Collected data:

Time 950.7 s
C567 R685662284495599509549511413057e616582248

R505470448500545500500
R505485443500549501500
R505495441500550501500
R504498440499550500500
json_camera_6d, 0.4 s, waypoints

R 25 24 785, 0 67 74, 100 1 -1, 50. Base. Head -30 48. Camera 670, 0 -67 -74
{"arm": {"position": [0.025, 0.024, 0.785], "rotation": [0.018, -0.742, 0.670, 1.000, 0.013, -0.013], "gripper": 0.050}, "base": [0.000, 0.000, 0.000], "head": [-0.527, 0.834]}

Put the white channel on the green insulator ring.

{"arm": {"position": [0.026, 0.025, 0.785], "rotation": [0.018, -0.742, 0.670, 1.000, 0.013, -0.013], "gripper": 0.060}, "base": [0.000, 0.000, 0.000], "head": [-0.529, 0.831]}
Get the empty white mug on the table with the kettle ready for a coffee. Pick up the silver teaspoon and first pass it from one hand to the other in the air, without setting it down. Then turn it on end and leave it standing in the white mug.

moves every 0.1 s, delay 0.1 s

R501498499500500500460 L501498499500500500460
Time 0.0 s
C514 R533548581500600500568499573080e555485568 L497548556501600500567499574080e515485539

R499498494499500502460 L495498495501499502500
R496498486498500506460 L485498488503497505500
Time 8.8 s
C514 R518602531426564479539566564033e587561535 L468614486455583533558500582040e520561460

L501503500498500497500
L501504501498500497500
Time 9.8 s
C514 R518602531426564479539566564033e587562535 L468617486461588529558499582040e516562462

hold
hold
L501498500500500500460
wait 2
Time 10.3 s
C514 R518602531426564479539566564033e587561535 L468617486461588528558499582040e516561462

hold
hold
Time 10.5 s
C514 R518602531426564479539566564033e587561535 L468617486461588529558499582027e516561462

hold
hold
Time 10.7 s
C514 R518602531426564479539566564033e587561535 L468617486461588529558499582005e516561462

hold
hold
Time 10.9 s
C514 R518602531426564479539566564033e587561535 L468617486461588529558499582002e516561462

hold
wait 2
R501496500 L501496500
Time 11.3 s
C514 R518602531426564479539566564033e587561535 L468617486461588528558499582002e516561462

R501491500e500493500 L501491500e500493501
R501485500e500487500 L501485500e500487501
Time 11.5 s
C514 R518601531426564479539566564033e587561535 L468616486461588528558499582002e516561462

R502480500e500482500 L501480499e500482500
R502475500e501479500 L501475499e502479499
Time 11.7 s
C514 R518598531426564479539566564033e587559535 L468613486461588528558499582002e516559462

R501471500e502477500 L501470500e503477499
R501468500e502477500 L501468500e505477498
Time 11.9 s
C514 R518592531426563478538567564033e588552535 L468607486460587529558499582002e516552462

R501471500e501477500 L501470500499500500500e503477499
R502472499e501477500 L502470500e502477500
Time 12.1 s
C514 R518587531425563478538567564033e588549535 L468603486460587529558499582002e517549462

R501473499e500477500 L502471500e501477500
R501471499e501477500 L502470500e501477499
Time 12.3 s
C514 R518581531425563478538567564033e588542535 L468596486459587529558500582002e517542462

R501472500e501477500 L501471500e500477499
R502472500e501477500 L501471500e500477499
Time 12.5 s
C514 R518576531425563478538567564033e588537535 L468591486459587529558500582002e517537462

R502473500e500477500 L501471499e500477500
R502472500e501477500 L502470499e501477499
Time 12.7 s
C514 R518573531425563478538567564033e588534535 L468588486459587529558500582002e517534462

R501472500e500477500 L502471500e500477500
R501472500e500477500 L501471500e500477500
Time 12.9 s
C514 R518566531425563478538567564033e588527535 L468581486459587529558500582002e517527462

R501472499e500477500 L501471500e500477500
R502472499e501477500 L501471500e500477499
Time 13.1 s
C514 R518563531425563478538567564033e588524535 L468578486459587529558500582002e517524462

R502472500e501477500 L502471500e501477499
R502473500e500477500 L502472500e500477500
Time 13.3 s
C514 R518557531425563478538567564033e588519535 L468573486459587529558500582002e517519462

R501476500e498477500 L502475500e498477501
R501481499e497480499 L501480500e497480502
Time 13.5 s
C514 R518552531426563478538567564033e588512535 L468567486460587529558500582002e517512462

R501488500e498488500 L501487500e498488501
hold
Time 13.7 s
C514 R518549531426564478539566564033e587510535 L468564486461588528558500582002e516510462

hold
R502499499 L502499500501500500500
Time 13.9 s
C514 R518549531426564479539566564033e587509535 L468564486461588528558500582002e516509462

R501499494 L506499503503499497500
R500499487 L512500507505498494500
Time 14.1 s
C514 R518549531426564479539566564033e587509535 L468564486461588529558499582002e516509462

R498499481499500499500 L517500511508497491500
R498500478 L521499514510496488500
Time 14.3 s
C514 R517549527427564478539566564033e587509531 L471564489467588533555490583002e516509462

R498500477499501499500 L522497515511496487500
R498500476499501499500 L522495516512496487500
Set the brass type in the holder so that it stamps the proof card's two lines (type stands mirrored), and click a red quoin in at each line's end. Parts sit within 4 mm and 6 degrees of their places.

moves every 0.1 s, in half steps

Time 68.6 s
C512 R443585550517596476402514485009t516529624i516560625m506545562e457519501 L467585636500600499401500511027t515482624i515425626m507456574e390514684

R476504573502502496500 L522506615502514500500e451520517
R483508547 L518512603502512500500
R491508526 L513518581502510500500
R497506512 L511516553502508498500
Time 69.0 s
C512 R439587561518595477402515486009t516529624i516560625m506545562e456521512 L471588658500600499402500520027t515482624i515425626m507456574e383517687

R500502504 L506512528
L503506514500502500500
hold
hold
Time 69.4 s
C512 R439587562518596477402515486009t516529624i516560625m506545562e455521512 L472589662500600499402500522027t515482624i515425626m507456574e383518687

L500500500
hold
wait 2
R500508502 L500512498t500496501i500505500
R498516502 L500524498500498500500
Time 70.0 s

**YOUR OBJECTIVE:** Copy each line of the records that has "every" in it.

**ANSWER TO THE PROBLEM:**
moves every 0.1 s, delay 0.1 s
moves every 0.1 s, in half steps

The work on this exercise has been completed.